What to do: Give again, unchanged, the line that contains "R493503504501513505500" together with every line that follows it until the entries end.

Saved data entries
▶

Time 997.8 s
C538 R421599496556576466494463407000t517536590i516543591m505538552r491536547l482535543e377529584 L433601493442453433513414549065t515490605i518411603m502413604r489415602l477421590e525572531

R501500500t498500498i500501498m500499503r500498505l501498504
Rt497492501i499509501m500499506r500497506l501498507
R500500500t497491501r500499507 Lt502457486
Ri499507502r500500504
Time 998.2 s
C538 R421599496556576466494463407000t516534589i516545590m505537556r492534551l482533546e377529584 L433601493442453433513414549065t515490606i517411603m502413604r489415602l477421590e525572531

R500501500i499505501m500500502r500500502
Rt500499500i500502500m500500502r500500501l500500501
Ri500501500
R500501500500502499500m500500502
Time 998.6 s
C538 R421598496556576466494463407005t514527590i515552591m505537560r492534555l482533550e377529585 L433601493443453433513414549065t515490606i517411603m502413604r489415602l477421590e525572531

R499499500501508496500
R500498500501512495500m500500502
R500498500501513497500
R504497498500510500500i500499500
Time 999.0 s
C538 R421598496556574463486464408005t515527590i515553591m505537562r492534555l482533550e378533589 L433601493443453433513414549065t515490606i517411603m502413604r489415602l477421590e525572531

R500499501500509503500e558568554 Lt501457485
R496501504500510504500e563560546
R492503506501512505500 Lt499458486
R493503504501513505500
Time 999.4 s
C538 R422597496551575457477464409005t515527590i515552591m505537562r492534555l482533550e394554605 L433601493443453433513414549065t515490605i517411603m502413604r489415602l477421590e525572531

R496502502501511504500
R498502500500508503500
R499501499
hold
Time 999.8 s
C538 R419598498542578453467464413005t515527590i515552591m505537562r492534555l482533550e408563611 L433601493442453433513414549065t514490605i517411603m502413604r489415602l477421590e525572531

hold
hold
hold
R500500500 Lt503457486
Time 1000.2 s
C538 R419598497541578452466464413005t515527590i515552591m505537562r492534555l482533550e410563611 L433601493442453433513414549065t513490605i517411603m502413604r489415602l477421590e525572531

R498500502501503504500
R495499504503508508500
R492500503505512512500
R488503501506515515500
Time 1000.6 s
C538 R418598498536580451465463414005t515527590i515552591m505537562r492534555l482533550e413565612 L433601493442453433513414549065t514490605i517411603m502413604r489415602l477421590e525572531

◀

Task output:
R493503504501513505500
Time 999.4 s
C538 R422597496551575457477464409005t515527590i515552591m505537562r492534555l482533550e394554605 L433601493443453433513414549065t515490605i517411603m502413604r489415602l477421590e525572531

R496502502501511504500
R498502500500508503500
R499501499
hold
Time 999.8 s
C538 R419598498542578453467464413005t515527590i515552591m505537562r492534555l482533550e408563611 L433601493442453433513414549065t514490605i517411603m502413604r489415602l477421590e525572531

hold
hold
hold
R500500500 Lt503457486
Time 1000.2 s
C538 R419598497541578452466464413005t515527590i515552591m505537562r492534555l482533550e410563611 L433601493442453433513414549065t513490605i517411603m502413604r489415602l477421590e525572531

R498500502501503504500
R495499504503508508500
R492500503505512512500
R488503501506515515500
Time 1000.6 s
C538 R418598498536580451465463414005t515527590i515552591m505537562r492534555l482533550e413565612 L433601493442453433513414549065t514490605i517411603m502413604r489415602l477421590e525572531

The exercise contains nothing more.